Emotionally I am less than my years,
in need of more intensive intimacies.
Spiritually I am nothing but a beginner
in a quest for an intimation of God.
Physically I am a lean and wrinkled body
during early snow flurries of my winter.

When basking in my mother’s womb,
WWII was in its final death throes,
death camps cramming to kill more,
an ecstatic delirium of finally peace.
Born at 8 AM on a September morning,
I joined the legions emerging that day
into the hard light of a savaged world
full of regrets and a craving to live again.

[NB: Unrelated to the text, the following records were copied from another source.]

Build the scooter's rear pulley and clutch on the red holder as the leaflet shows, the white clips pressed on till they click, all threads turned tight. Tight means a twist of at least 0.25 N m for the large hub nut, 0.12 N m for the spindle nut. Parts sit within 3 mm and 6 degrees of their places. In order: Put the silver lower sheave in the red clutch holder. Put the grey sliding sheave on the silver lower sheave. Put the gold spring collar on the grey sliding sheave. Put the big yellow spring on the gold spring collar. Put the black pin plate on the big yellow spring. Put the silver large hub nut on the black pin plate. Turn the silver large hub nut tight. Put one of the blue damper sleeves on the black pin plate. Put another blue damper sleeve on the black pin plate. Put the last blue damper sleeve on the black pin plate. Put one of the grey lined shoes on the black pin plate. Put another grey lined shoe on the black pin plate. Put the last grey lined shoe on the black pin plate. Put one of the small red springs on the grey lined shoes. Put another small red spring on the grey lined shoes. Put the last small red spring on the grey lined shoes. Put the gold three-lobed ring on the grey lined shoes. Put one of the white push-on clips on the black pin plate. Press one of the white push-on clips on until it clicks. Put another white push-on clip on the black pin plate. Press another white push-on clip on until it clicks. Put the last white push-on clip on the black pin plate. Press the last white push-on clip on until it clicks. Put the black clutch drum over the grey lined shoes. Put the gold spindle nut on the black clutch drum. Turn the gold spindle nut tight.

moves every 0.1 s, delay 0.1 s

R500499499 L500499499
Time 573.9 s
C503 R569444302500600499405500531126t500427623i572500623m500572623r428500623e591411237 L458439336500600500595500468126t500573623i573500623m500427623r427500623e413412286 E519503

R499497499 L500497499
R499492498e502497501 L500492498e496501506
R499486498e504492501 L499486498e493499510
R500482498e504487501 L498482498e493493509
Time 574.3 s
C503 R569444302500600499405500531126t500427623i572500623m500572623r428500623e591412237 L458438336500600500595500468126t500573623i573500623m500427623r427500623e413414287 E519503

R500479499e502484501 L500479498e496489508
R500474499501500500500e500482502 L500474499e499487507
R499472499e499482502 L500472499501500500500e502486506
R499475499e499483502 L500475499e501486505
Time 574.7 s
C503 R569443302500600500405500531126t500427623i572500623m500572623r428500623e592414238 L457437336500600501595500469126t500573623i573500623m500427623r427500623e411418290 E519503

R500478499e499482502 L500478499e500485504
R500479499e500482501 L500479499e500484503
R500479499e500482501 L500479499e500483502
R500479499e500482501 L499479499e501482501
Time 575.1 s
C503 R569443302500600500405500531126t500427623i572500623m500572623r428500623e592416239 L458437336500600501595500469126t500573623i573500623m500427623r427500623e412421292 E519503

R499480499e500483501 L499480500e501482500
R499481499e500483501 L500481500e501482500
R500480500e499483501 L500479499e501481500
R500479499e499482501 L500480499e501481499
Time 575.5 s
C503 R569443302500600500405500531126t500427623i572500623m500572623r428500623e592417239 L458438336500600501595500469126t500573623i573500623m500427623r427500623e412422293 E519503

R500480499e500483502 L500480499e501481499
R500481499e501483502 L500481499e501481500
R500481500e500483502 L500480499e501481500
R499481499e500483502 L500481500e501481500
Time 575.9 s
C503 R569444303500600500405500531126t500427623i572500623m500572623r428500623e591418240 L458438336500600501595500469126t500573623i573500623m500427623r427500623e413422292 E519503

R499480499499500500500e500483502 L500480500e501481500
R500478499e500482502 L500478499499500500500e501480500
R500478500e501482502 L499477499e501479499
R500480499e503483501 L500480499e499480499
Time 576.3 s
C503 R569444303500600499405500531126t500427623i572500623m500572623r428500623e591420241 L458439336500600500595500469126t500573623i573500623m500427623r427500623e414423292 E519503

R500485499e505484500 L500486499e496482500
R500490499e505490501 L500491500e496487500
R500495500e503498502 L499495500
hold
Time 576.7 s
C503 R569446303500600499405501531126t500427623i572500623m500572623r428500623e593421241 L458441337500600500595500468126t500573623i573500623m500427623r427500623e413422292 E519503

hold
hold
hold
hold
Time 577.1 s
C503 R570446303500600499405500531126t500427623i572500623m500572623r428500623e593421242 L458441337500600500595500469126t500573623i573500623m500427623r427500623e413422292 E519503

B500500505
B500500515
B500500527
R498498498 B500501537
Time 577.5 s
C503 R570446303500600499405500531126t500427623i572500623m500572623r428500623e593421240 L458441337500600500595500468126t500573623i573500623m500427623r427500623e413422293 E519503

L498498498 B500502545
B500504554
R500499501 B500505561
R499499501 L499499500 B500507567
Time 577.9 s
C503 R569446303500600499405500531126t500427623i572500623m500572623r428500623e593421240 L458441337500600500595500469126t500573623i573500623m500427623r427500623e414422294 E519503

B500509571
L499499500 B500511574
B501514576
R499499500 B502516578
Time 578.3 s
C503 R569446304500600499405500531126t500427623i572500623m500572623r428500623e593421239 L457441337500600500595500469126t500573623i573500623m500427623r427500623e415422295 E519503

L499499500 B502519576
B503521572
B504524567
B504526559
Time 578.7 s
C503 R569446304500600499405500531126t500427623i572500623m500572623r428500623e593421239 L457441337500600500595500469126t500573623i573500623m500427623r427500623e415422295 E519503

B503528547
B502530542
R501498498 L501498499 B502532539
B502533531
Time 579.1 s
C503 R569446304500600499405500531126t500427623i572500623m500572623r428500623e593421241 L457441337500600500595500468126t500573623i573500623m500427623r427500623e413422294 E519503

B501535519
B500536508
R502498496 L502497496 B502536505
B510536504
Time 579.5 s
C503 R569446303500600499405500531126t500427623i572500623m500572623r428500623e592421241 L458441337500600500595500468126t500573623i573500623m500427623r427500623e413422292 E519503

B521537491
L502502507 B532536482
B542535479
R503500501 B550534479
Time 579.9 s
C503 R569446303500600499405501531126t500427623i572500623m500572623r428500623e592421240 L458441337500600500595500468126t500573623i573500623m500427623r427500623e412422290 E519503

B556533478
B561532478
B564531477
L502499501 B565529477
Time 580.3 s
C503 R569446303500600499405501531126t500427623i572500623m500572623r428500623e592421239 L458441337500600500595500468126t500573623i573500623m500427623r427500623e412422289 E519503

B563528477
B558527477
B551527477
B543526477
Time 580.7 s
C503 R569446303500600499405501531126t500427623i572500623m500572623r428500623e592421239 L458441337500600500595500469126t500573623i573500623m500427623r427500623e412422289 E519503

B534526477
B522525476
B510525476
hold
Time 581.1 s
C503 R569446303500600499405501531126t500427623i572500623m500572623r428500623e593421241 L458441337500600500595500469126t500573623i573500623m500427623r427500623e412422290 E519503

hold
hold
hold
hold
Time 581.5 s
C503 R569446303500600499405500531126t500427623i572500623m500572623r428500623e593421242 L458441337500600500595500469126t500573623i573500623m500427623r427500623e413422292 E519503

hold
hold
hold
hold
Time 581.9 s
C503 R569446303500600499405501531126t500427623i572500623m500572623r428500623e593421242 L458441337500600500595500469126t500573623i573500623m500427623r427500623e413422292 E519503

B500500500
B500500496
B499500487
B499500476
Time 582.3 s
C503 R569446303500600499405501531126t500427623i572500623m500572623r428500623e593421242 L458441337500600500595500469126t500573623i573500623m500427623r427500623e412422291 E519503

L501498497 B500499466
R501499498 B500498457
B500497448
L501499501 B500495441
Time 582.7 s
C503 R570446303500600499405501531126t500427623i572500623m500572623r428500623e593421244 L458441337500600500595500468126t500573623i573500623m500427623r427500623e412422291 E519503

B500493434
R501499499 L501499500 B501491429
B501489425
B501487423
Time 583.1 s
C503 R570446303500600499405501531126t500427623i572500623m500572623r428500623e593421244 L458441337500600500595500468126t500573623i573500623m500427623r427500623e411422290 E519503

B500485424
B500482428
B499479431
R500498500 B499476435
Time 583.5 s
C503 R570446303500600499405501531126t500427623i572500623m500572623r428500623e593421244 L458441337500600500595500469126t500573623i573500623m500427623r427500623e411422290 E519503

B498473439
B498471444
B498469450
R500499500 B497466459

Now 77 years on, and here I still am,
like a hooting and wailing loon alone
among a bizarre accumulation of years
that my naked face portrays so well,
knowing I am seen by the spring people
as just another anonymous old grandfather
when my enthusiasm is as spirited as ever,
but with more calm urgency than before.

Alan Altany
Alan Altany is a partially retired, septuagenarian college professor of religious studies and theology. He has been a factory worker, swineherd on a farm, hotel clerk, lawn maintenance worker, high school teacher, small magazine of poetry editor, director of religious education for churches, truck driver, and novelist, among other things. In 2022 he published a book of poetry entitled A Beautiful Absurdity:  Christian Poetry of the Sacred (https://www.alanaltany.com/).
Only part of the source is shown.